LOOTING IN BROAD DAYLIGHT: ZIMBABWE GOVERNMENT OFFICIALS STILL STEALING TRAVEL FUNDS WITHOUT SHAME

Corruption in Zimbabwe is no longer a secret. It’s a culture. A sickness. A disease that has eaten deep into every level of government. The latest Auditor-General’s report proves this once again. Our leaders are not just careless with public money — they are deliberately looting it. Boldly. Openly. Without fear.
The report for the year ending 31 December 2024, presented to Finance Minister Mthuli Ncube and Parliament last month, exposes how senior government officials are receiving massive travel and subsistence allowances without proper accountability. This is not just a technical problem — it is a national scandal.

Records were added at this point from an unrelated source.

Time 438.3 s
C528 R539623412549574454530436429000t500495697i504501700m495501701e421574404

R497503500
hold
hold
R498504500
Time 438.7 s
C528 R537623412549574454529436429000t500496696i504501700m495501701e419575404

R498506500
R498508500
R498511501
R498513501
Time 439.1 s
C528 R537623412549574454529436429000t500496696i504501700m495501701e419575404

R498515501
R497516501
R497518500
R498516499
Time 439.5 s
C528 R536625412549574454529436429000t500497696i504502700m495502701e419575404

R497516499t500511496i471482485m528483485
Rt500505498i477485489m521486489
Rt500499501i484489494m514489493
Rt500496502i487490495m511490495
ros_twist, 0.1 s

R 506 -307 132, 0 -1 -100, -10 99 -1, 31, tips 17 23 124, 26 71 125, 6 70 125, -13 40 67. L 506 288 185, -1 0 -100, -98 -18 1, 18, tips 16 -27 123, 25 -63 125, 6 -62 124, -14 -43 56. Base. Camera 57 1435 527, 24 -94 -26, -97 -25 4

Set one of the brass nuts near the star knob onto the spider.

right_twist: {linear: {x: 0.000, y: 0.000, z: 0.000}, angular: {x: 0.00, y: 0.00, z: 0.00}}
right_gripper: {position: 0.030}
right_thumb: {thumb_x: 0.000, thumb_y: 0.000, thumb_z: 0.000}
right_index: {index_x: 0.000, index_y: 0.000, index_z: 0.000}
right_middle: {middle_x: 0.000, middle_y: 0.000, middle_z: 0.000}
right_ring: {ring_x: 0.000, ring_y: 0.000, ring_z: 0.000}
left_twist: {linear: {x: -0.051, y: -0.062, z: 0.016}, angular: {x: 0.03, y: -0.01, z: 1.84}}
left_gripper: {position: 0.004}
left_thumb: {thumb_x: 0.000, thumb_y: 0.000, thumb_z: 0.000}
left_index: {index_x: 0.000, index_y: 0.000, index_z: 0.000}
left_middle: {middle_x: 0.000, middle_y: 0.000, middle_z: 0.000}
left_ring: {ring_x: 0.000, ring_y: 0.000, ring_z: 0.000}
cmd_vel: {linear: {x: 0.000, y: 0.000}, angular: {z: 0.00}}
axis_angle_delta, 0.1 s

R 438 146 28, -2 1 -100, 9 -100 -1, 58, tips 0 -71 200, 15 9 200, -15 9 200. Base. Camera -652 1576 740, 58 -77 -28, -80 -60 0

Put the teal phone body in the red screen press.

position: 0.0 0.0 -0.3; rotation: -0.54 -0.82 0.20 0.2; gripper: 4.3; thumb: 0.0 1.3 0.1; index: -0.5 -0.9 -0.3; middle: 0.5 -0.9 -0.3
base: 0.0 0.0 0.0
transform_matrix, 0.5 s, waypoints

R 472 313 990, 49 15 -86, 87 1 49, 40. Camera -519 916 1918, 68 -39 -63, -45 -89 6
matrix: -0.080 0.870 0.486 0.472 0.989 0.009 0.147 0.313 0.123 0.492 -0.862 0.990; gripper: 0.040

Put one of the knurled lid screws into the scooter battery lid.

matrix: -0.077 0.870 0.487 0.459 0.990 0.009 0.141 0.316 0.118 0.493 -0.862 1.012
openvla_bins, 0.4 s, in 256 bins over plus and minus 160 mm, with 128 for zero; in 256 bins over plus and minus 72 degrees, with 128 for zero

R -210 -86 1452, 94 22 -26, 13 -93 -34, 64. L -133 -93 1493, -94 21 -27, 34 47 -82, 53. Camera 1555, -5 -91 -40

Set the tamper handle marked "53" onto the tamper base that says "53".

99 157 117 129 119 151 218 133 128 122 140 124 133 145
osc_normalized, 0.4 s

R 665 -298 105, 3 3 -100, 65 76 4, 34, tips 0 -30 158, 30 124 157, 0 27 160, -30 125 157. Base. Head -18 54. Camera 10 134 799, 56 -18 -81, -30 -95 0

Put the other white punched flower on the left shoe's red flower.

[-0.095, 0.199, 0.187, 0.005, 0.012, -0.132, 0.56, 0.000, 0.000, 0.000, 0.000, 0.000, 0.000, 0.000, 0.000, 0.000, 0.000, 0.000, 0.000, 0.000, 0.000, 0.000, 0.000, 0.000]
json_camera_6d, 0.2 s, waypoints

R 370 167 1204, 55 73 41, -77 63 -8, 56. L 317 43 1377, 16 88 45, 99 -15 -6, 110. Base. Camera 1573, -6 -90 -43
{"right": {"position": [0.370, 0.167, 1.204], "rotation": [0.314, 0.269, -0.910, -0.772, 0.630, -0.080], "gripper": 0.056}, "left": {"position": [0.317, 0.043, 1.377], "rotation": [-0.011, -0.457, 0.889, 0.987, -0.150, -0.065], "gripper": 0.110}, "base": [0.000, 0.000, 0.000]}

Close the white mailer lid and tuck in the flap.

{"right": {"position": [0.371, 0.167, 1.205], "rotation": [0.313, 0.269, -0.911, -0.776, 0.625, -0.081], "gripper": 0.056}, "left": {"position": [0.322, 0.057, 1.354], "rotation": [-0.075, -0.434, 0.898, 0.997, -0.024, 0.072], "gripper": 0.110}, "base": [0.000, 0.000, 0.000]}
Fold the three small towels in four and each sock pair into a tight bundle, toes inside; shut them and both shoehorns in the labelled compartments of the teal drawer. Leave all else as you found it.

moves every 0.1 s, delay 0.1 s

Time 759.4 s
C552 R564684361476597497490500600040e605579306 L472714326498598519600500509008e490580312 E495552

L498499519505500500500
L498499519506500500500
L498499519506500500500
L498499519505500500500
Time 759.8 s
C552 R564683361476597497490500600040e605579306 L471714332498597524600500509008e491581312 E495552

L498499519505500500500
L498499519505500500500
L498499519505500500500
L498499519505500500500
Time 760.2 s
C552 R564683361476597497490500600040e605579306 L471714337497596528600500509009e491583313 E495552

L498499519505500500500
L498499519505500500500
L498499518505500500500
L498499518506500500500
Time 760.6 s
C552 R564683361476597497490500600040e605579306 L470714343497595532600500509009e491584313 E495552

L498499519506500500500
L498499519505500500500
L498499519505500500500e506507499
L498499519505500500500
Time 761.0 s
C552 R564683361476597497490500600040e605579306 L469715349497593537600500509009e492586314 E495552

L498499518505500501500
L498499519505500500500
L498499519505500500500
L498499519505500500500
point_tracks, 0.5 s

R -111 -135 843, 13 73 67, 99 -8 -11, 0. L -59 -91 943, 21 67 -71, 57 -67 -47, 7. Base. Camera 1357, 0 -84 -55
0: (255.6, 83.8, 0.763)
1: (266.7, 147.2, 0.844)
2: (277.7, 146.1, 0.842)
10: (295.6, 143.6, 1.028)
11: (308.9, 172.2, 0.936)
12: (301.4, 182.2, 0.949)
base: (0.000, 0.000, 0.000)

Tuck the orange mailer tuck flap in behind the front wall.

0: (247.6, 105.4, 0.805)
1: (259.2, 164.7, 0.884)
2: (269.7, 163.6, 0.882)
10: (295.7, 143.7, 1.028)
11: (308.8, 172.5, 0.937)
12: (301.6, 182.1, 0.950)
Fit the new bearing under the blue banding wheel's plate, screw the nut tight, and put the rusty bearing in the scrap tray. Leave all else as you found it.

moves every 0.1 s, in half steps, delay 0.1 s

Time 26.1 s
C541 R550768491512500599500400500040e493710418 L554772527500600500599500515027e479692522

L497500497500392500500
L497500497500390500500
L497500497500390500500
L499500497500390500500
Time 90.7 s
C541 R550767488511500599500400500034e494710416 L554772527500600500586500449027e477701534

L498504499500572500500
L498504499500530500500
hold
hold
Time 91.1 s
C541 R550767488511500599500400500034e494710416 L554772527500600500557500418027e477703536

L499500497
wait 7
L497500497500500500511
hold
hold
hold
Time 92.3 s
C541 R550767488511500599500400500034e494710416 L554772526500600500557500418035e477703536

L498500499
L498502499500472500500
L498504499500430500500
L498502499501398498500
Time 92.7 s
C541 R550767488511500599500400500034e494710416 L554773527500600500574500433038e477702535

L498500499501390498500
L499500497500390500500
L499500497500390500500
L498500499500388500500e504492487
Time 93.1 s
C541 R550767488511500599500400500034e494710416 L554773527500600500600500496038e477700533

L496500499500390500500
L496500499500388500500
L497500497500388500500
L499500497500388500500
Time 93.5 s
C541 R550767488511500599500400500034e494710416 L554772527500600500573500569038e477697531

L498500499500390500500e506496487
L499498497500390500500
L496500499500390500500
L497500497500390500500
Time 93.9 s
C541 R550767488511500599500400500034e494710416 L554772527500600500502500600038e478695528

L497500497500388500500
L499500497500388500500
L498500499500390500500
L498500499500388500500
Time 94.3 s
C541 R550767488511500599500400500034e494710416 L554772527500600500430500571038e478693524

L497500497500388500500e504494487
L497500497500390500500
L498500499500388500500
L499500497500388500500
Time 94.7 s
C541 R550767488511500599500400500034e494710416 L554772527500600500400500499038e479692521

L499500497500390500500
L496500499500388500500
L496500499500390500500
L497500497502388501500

According to the report by acting Auditor-General Rheah Kujinga, officials processed travel claims worth ZWL$38,288,135 without even recording basic information like the time they left or returned. How do you approve such a payment without knowing when the trip started or ended? It’s simple — you do it when you know no one will question you.
The law is very clear. Section 59 (15)(f) of the Public Finance Management (Treasury Instructions) of 2019 says that before any payment is made, officers must make sure the claim is a proper charge against public funds. That means the paperwork must be complete. It must be clean. It must show clearly what the money is for. But that’s not what’s happening. What we have instead is theft hiding behind forms and signatures.
And what is the risk? The Auditor-General puts it plainly: allowances could be misstated. That means officials could be claiming money for trips that never happened. They could be inflating amounts. They could be using fake details and still getting paid — all because no one is checking. No one is held to account. And no one is punished.
Of course, the management gave the usual empty response: “We acknowledge the finding. Staff will be encouraged to include the missing details.” Encouraged? Not punished. Not investigated. Just “encouraged.” This is why corruption continues — because there are no consequences. Just words. Soft words that protect criminals in suits.
What makes this worse is what this stolen money could have done. ZWL$38 million could buy hospital beds. It could help fix broken schools. It could improve roads, fund clinics, buy medicines, or support struggling families. But instead, it disappears into the wallets of officials who already earn more than enough.
This is not just bad governance. It is criminal negligence. It is betrayal. When leaders abuse public funds, they are not just wasting money — they are stealing from the sick, the poor, the unemployed, and the hungry. They are taking food from the mouths of children. They are making sure the country stays broken.
We cannot keep watching this happen. Zimbabweans must demand full accountability. That means stronger audit systems that actually lead to prosecutions. It means Parliament must stop acting like a ZANU PF club and start doing its job — demanding answers, following up on reports, and forcing change.
We need real transparency. Officials who claim public money must show proof. Receipts. Timelines. Logs. Not just vague forms and promises. We also need whistleblower protection so that those who see wrongdoing can report it without fear.
Until we build a government that fears the people, this cycle will continue. Audit reports will come. Ministers will smile. Nothing will change. And the people — the real owners of the money — will be left with nothing but suffering.
This is no longer a matter of policy. It is a matter of justice. Either we stop the looting now, or we accept a future of poverty and pain. The choice is ours.